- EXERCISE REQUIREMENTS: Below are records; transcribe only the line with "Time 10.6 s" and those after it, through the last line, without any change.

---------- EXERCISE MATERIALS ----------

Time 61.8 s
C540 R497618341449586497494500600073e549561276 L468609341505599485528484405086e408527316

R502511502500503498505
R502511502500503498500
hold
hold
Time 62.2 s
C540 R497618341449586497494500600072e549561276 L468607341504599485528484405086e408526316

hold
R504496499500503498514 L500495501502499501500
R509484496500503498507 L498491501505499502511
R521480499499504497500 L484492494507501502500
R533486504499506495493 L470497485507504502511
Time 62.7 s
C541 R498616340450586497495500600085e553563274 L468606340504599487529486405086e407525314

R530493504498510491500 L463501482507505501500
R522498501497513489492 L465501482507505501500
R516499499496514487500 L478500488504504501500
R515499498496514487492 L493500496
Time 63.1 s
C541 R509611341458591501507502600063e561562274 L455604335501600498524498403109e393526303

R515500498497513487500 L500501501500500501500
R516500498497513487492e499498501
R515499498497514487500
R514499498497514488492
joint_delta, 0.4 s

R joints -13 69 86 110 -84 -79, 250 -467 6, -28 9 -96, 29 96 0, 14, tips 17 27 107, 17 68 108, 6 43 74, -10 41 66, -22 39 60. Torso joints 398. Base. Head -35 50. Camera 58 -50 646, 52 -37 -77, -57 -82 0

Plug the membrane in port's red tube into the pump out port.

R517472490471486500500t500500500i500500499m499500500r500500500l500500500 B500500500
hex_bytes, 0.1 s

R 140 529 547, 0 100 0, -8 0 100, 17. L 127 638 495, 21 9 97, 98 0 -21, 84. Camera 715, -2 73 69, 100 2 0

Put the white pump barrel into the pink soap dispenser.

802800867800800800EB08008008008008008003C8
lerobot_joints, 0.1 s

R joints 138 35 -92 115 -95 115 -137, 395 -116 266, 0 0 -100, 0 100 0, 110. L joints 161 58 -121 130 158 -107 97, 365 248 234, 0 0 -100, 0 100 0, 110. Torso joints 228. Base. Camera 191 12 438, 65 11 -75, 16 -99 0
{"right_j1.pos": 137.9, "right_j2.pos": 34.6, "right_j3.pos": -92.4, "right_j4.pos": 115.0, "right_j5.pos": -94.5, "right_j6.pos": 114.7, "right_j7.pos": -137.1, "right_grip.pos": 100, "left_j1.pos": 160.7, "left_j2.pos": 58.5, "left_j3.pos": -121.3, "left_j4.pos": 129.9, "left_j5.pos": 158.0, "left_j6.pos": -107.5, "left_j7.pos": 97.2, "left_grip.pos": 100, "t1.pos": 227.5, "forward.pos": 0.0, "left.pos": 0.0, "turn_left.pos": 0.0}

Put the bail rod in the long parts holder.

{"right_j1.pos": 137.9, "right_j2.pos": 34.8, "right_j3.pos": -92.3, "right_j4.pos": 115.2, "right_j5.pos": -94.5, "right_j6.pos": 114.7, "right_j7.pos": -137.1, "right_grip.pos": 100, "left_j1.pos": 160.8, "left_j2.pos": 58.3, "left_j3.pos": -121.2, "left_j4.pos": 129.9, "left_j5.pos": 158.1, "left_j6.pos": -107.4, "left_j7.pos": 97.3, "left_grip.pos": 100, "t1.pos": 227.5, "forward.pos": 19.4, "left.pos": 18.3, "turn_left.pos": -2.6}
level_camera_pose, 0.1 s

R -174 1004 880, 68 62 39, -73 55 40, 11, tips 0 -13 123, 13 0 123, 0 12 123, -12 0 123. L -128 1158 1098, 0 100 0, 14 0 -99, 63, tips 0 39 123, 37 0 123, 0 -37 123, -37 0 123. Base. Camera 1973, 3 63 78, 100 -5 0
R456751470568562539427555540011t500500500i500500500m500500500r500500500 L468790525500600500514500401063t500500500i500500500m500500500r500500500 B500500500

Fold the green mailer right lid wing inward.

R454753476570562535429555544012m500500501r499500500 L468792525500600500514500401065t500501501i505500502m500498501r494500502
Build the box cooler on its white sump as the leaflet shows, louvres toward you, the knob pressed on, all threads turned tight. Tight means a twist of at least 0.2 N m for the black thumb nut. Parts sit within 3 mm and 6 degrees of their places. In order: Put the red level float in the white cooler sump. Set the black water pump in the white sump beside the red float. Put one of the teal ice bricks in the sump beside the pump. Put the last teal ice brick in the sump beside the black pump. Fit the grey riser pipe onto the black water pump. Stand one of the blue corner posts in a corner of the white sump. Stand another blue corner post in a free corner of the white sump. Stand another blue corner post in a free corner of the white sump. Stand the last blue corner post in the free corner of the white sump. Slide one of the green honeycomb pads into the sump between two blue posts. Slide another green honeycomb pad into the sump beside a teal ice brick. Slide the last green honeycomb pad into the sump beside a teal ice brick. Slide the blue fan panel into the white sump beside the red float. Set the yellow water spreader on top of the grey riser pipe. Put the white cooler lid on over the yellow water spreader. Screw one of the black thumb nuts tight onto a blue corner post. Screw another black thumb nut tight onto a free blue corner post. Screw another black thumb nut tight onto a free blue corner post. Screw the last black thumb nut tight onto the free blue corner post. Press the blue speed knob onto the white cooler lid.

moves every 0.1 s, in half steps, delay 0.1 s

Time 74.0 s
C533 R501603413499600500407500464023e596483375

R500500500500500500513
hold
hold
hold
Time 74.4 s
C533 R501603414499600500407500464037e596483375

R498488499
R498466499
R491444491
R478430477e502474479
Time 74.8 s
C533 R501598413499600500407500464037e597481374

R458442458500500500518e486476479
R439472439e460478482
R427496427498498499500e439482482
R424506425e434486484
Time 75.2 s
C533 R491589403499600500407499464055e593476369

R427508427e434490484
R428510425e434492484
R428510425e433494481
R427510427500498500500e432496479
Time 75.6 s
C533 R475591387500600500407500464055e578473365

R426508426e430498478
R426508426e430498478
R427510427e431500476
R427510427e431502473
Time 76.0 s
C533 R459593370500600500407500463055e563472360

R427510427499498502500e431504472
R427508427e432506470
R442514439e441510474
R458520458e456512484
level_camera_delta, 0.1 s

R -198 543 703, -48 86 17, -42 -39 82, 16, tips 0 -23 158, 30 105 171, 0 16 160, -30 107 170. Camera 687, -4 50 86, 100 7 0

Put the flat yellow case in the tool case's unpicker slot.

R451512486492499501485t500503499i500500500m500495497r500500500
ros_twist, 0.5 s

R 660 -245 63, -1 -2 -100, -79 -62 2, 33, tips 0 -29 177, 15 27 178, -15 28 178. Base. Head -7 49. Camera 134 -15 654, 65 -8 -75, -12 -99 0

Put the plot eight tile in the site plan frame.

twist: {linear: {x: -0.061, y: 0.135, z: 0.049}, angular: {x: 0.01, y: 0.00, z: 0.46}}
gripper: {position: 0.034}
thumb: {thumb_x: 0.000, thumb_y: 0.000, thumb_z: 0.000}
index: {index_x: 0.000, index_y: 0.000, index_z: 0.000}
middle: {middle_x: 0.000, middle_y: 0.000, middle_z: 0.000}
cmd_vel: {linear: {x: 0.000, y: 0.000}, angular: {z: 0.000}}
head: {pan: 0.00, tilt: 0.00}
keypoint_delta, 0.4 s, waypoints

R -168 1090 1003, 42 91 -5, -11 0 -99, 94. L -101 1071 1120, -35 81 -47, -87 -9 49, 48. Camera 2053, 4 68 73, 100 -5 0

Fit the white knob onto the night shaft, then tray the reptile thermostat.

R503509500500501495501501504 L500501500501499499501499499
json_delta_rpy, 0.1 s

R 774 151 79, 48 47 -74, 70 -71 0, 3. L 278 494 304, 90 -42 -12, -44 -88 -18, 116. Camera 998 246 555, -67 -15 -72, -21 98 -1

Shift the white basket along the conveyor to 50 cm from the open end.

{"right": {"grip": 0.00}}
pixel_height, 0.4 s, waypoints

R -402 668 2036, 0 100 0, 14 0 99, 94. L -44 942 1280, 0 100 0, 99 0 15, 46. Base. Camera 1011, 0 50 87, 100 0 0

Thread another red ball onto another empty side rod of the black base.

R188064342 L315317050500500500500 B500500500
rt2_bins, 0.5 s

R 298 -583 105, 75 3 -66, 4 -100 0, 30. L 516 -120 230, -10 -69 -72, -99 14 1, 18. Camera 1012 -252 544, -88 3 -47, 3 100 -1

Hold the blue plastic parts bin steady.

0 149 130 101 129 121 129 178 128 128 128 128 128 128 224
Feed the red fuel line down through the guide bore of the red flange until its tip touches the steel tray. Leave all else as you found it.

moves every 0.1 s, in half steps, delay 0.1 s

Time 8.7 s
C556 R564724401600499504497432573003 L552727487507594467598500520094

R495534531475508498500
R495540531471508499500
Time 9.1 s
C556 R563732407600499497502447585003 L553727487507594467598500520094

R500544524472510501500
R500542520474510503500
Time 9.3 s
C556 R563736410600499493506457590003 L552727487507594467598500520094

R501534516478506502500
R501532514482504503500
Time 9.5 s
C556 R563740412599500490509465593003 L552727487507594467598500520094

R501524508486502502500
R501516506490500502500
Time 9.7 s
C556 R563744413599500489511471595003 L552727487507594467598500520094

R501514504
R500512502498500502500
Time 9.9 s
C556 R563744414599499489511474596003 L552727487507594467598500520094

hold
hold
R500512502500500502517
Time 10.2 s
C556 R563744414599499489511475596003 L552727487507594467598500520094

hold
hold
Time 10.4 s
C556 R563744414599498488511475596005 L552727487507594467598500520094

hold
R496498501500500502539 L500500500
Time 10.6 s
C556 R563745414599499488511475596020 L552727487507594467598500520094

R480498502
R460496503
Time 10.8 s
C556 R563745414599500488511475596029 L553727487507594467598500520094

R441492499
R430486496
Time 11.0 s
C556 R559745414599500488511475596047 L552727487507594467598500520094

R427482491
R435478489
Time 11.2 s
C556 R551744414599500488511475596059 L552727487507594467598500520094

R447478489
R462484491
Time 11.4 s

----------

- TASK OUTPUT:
Time 10.6 s
C556 R563745414599499488511475596020 L552727487507594467598500520094

R480498502
R460496503
Time 10.8 s
C556 R563745414599500488511475596029 L553727487507594467598500520094

R441492499
R430486496
Time 11.0 s
C556 R559745414599500488511475596047 L552727487507594467598500520094

R427482491
R435478489
Time 11.2 s
C556 R551744414599500488511475596059 L552727487507594467598500520094

R447478489
R462484491
Time 11.4 s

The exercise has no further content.